Year

2015

Degree Name

Doctor of Philosophy

Department

School of Accounting, Economics and Finance

Abstract

Botswana is a natural resource dependent developing country in Sub-Saharan Africa (SSA) constantly in search of ways to diversify its economy so as to avoid economic stagnation. This is important as the economy’s mainstay, diamond mining, is expected to decline significantly in the next 15 years, with adverse implications for the country’s development prospects. A diversified economic base is likely to generate sustainable growth beyond diamond depletion. Economic diversification is also essential in generating broad-based, inclusive growth. Despite being able to sustain positive rates of economic growth over the past five decades, a significant proportion of Botswana’s population has not benefitted from this growth. An increasingly diversifying economy is likely to generate more productive employment opportunities for the population. This may in turn promote broad based, inclusive growth. The 2008 global financial crisis, which resulted in significant loss of national income, provided further evidence of the importance of economic diversification for Botswana. A diversified economy is essential to mitigating the impact of external shocks and commodity price fluctuations on the economy.

Entrepreneurial activity, especially the kind revolving around Small and Medium Enterprises (SMEs), has been identified by the Botswana Government as one avenue through which economic diversification can be pursued. This study investigates ways in which the Botswana Government can effectively promote entrepreneurial activity. The study relies on existing literature, specifically on policies likely to promote entrepreneurial activity in different contexts. It also relies on empirical evidence from analyses of technical efficiency of Botswana’s SMEs. Technical inefficiency of SMEs is likely to impact on feasibility and profitability of engaging in entrepreneurial activity, with the likelihood that promoting entrepreneurial activity may be difficult to achieve. Improving technical efficiency of these production units is likely to yield economic gains.

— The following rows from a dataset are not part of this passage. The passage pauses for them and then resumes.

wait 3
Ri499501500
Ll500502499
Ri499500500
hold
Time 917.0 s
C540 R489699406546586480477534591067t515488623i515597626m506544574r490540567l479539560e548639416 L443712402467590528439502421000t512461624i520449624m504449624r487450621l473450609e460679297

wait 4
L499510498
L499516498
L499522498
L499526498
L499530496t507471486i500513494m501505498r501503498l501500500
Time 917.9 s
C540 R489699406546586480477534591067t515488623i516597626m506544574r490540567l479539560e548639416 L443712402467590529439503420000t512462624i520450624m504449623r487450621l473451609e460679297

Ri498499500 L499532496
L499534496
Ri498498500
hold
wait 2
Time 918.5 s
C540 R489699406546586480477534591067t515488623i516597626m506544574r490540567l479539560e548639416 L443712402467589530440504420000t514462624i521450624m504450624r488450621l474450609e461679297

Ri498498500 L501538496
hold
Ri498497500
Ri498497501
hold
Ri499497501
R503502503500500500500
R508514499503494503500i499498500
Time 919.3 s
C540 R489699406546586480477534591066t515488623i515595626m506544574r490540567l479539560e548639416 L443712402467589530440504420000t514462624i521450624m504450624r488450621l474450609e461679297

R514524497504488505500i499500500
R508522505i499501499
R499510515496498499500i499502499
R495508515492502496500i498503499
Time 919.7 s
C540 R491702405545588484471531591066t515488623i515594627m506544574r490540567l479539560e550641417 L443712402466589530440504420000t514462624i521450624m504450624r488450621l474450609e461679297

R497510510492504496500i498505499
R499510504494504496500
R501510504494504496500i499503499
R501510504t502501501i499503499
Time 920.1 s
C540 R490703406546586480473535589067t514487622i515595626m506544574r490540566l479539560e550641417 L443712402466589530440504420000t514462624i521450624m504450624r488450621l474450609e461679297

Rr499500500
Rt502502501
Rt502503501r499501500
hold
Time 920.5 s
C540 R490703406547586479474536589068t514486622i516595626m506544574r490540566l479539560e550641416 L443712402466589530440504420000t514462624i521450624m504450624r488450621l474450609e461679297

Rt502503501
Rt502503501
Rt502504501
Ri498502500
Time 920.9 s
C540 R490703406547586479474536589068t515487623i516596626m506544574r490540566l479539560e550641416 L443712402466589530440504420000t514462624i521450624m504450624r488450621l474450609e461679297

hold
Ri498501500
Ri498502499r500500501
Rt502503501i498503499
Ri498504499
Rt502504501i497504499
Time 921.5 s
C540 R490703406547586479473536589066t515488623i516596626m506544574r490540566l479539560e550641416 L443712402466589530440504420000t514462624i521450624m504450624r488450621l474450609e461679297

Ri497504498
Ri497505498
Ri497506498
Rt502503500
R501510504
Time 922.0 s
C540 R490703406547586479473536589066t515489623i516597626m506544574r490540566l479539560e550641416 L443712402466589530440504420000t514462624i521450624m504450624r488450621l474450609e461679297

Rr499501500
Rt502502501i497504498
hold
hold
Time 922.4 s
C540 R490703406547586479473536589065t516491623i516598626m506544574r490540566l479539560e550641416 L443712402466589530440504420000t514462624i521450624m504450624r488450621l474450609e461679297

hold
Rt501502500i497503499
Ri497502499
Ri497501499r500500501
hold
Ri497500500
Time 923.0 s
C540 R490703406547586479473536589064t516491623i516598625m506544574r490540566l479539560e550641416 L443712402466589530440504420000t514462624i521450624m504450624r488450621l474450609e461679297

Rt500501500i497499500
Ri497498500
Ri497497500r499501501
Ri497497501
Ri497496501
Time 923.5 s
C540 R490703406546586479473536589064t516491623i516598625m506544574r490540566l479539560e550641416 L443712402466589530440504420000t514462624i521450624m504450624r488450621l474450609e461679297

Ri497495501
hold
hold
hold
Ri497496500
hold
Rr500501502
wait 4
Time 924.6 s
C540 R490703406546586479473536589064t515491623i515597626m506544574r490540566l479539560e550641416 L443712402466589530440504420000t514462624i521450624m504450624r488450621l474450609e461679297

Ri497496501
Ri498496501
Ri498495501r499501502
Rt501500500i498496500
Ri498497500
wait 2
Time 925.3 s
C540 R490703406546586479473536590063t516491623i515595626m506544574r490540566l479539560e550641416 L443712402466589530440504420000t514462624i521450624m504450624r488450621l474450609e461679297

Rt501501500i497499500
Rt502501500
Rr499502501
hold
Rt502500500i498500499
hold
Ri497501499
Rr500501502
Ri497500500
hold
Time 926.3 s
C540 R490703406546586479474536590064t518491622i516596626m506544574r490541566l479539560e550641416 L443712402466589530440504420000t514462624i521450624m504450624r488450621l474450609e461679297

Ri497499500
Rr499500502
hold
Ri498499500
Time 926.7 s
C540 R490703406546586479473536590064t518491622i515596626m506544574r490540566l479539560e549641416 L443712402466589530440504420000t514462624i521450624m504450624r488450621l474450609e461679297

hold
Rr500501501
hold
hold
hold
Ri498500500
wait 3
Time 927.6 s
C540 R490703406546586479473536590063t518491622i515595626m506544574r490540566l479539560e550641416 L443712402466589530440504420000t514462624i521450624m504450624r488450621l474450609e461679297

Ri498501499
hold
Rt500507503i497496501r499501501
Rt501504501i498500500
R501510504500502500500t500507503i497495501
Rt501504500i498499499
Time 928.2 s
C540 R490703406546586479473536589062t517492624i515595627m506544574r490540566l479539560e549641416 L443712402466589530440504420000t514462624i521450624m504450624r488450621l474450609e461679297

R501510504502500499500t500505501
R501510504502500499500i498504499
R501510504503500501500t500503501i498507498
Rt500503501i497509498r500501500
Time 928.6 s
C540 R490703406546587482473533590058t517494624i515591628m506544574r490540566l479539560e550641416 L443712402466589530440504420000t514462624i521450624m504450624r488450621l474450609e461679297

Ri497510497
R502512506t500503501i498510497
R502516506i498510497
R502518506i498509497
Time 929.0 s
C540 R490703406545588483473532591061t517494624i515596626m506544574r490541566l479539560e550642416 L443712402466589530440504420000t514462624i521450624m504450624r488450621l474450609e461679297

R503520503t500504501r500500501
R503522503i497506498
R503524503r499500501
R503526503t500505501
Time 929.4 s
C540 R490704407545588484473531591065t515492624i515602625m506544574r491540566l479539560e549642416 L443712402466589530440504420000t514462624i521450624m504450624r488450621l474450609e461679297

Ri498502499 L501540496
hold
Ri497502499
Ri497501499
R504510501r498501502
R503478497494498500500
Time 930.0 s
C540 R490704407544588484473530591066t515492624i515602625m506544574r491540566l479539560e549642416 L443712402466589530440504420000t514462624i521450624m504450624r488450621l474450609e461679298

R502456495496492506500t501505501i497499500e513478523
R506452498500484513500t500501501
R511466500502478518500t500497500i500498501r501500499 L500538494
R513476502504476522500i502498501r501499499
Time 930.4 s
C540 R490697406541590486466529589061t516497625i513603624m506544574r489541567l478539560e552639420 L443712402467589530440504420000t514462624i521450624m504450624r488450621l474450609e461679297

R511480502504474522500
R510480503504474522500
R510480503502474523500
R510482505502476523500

A review of the literature revealed that in designing policies to effectively promote entrepreneurial activity, policy makers must take into cognisance a country’s stage of development as challenges faced by entrepreneurs differ according to stages of development. At Botswana’s present stage of development, well-developed public and private institutions, quality infrastructure, stable macroeconomic environment, healthy and educated workforce, higher education and training, goods market efficiency, labour market efficiency, financial market sophistication, technological readiness, and market size are fundamental. Developing entrepreneurship framework conditions is also paramount. These include availability and accessibility of finance for SMEs, the extent to which public policy gives support to entrepreneurship, the extent to which national research and development leads to new commercial opportunities and is available to SMEs, presence of property rights, entry regulations, presence of programs that directly assist SMEs, the extent to which entrepreneurship education is incorporated in the education system, as well as the extent to which social and cultural norms encourage entrepreneurship.